Cotangent complex of perfect algebra over a perfect field

If $f: A \rightarrow B$ is a morphism of simplicial commutative rings (for example, a morphism of ordinary commutative rings), then the "topological" cotangent complex comes with additional structure: the action of $B$ on $L_{B/A}$ can be promoted to a (left) action of a certain associative ring spectrum $B^{+}$. There are canonical maps of ring spectra $B \rightarrow B^{+} \leftarrow \mathbf{Z}$ which induce (via the multiplication on $B^{+}$) an equivalence between $B^{+}$ and the smash product of $B$ with $\mathbf{Z}$ (beware that $B^{+}$ is not commutative and the order of the multiplication matters). There's also a canonical map of ring spectra $B^{+} \rightarrow B$, and the "algebraic" cotangent complex can be recovered as the tensor product $B \otimes_{ B^{+} } L_{B/A}$.

You can use this description (and the fact that $B^{+}$ is not too different from $B$) to answer a lot of the sorts of questions that you're asking. For example, $L_{B/A}$ is zero, or almost perfect, or connected through some range, if and only if the algebraic cotangent complex $L^{\mathrm{alg}}_{B/A}$ has the same property.

Let me explain why the $E_\infty$-cotangent complex $L_{B/A}$ vanishes for any map $A \to B$ of perfect rings over $\mathbf{F}_p$. (I do not know the answer to the more general question at the end.)

The proof uses formal properties of the cotangent complex (Kunneth formula, transitivity triangle) and relies on the following two observations (where all tensor products are derived):

1) If $R \to S$ is map of $E_\infty$-rings with $S \otimes_R S \simeq S$ via the multiplication map, then $L_{S/R} \simeq 0$. Indeed, we always have $L_{S \otimes_R S/R} \simeq p_1^* L_{S/R} \oplus p_2^* L_{S/R}$ by the Kunneth formula. If the multiplication map is an isomorphism, then we get $L_{S/R} \oplus L_{S/R} \simeq L_{S/R}$ via the sum map, which means $L_{S/R} \simeq 0$. (This is the classical proof that the cotangent complex of an open immersion is $0$.)

2) If $R \to S$ is any map of perfect rings, then $\pi_i(S \otimes_R S) =: \mathrm{Tor}^i_R(S,S)$ vanishes for $i > 0$. See, for example, Lemma 3.16 in https://arxiv.org/abs/1507.06490.

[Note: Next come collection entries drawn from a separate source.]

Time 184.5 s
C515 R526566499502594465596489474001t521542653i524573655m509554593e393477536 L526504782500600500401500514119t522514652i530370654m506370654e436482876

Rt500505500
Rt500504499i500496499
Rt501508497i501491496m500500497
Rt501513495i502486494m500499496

Now say $A \to B$ is a map of perfect rings. Consider the multiplication map $R := B \otimes_A B \to S := B$. Then $S \otimes_R S \simeq S$ via the multiplication map: this is clear on $\pi_0$ and thus follows from (2) as everything is perfect. Then (1) implies that $L_{B/B \otimes_A B} \simeq 0$. But the Kunneth formula and the transitivity triangle for $A \to B \otimes_A B \to B$ show that $L_{B/B \otimes_A B} \simeq L_{B/A}[1]$, and thus $L_{B/A} \simeq 0$.